В её комнате было ещё холодней. Не раздеваясь, она села на кровать. Душ давно закрыли, да и работал он два-три раза в неделю, а так хотелось бы… Хотелось мыться и мыться – тереть тело, пока не сойдёт кожа. Хотелось горячего чая, но газовая плита была в середине коридора на первом этаже. «Вахтерша только и ждёт, чтобы я вышла. К чёрту чай».

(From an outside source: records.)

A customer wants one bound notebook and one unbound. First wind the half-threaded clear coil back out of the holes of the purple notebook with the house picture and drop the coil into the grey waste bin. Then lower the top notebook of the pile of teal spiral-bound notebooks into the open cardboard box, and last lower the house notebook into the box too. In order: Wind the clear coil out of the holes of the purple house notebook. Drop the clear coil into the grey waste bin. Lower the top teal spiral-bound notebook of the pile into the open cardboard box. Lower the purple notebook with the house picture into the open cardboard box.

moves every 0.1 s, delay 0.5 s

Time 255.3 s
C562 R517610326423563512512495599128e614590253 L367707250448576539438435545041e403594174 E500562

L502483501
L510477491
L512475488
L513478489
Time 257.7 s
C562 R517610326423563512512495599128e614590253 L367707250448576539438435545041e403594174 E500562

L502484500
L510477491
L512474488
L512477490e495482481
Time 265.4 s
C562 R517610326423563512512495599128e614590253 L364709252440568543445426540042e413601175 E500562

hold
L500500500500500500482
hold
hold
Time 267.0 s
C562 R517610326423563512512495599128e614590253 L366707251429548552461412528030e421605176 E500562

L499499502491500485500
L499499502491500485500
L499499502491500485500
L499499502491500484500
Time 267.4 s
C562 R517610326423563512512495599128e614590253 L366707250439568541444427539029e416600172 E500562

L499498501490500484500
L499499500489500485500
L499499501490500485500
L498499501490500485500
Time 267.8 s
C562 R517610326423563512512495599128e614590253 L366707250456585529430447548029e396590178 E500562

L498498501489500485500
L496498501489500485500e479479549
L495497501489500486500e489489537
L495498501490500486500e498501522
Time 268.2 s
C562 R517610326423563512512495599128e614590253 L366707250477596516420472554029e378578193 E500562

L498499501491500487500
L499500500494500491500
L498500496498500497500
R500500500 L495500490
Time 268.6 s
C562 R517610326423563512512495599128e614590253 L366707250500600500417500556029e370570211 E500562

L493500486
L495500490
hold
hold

Она легла на кровать, прильнула лбом к окрашенной стене. Слёзы сочились сквозь сомкнутые веки, и слышался тихий гортанный стон. Бездонная пустота. Не желание кого бы то ни было видеть и маленькая смерть в одиночестве. Ничто не нарушит молчания. Эти несколько часов до утра – целая вечность. Ни человек. Ни животное. Только сжавшаяся мошка или ничтожная капля жидкости.
3
Вероника. Вера и Ника. Она не может понять саму себя и по наивности желает понимания от окружающих. Льётся кровь и перекись водорода. Жестокая борьба впереди. Разумеется, Вера и Ника пытались обойтись без крови, взрослели, учились договариваться между собой: одна убеждала, другая помалкивала. Кому-то покажется, что разговаривать с самим собой, дело не завидное, однако, упрекнуть некому, если никто не в курсе. В статье именитого психолога она прочла, что разговаривать с собой полезно. При том, психолог писал, как важно слышать себя, и она, осознав сею необходимость, решила вести монолог вслух. А чтобы не только слышать себя, но и видеть, делала это перед зеркалом. Психолог писал «взвесить за и против», «не топить индивидуальность в навязанных стандартах» и тому подобное, но вся продуктивность криков перед зеркалом сводилась к тому, что разбаливалась голова.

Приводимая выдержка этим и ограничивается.